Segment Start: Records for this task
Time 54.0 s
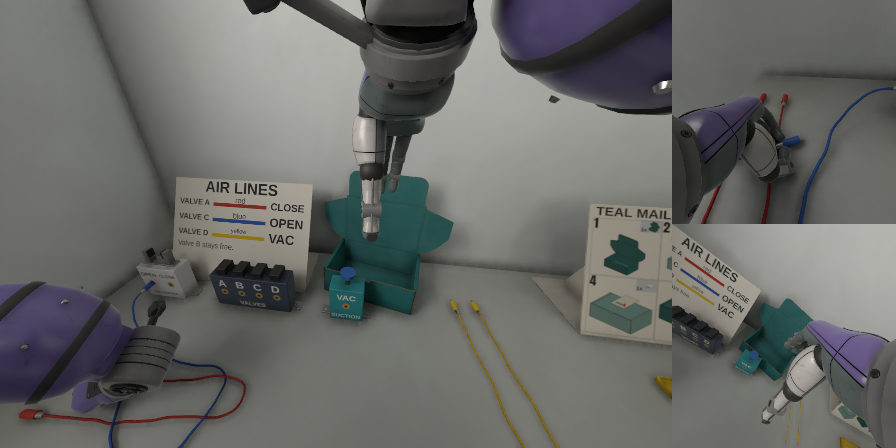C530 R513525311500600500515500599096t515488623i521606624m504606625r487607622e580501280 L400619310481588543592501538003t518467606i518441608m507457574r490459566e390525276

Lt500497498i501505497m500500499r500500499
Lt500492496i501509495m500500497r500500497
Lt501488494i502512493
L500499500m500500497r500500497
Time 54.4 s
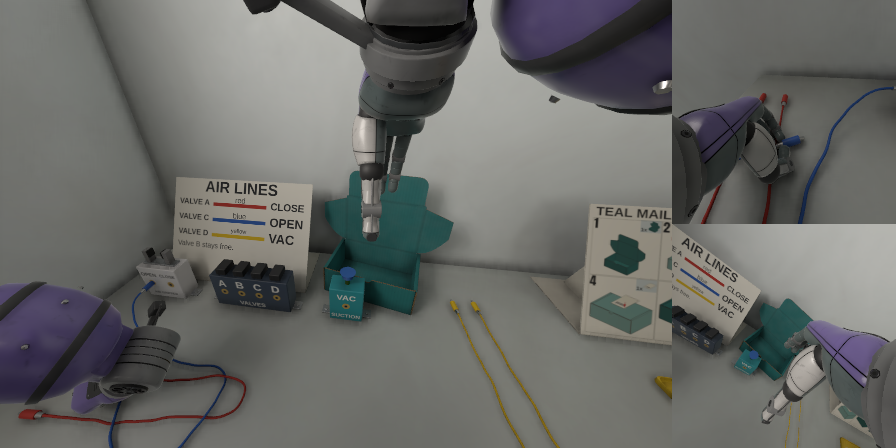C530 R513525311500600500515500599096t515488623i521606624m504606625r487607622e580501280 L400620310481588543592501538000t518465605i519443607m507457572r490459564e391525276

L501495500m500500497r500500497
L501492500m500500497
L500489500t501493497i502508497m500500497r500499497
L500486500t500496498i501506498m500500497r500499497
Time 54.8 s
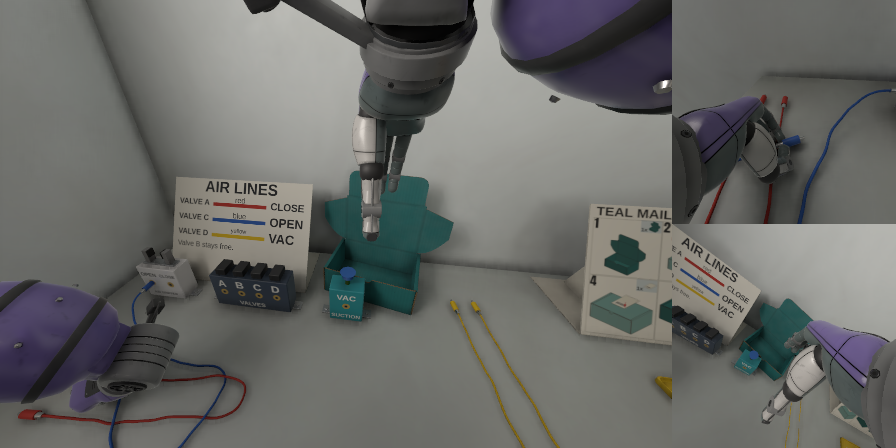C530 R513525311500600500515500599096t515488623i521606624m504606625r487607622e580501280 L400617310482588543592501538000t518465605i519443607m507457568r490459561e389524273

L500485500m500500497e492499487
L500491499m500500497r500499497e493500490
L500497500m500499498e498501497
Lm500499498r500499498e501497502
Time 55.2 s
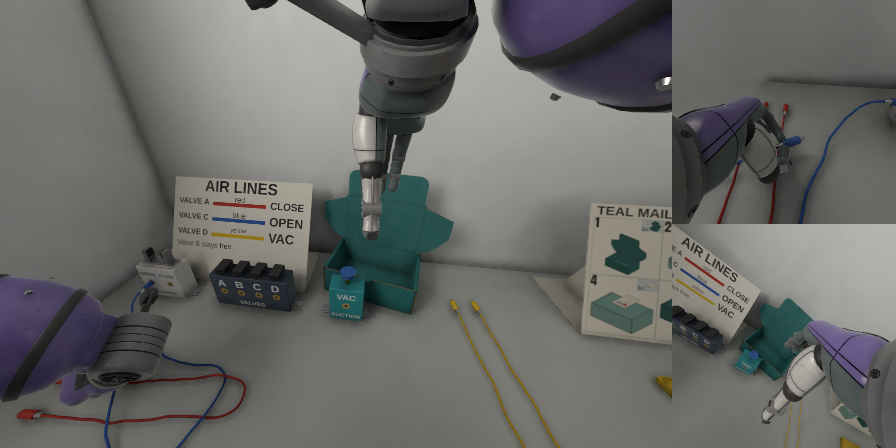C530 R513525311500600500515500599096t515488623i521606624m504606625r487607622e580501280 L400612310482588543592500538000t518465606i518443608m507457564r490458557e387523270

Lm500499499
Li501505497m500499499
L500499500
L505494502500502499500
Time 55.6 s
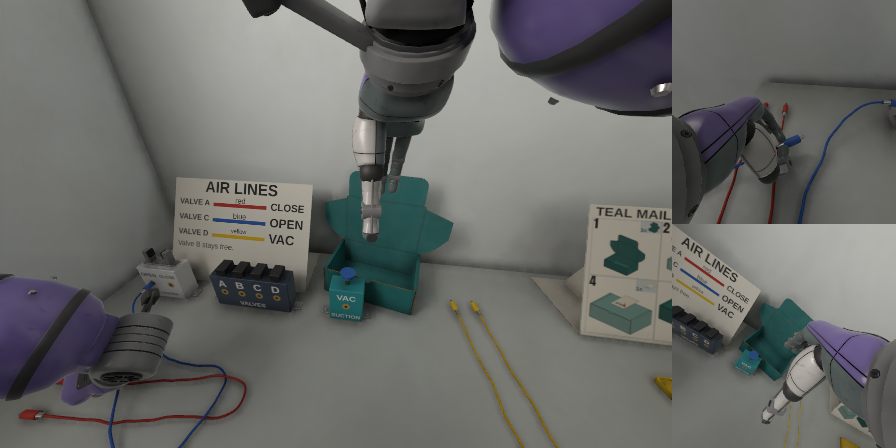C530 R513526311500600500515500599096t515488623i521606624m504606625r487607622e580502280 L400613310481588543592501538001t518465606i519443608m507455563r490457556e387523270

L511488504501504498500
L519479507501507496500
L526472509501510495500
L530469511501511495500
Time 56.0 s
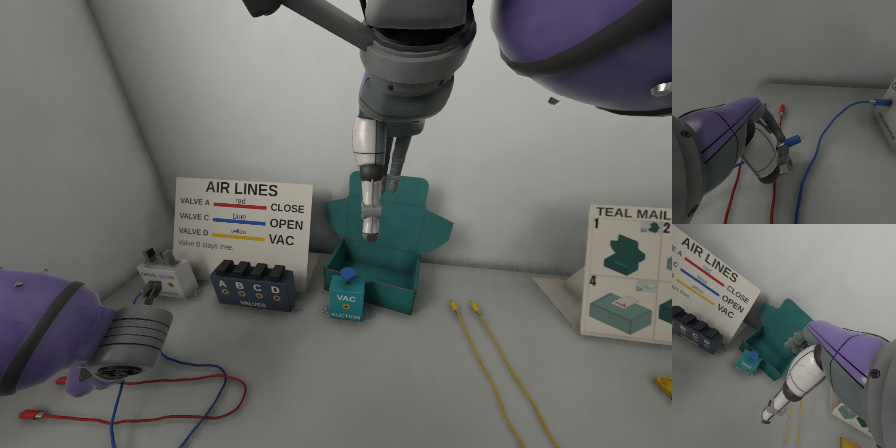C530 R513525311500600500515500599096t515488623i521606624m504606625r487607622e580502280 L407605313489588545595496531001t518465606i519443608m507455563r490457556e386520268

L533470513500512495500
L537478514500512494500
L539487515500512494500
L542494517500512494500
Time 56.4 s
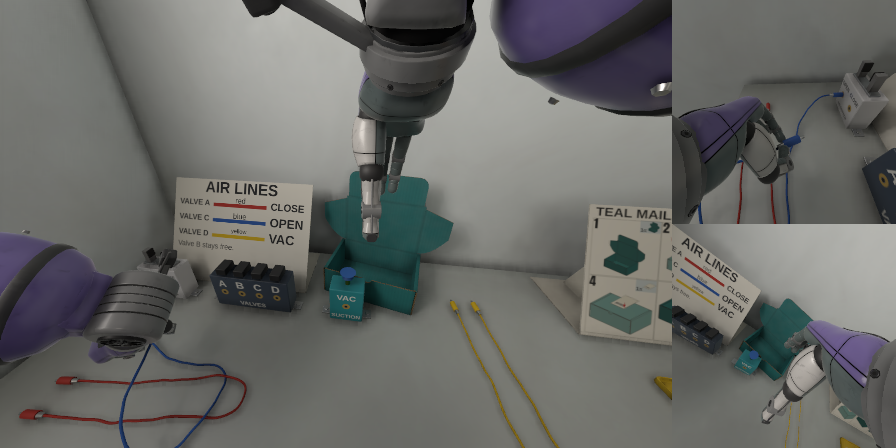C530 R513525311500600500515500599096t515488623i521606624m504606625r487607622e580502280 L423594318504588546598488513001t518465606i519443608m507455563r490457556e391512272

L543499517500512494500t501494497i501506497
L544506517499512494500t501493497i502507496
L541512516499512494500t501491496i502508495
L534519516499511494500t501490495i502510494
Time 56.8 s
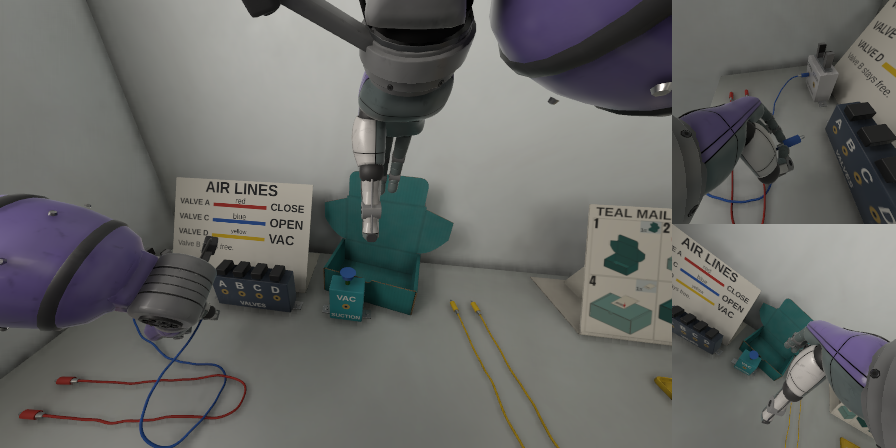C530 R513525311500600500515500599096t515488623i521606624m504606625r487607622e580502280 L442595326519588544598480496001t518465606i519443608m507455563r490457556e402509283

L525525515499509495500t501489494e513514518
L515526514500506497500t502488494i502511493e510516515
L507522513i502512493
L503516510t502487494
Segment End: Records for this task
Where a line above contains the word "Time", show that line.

Time 54.0 s
Time 54.4 s
Time 54.8 s
Time 55.2 s
Time 55.6 s
Time 56.0 s
Time 56.4 s
Time 56.8 s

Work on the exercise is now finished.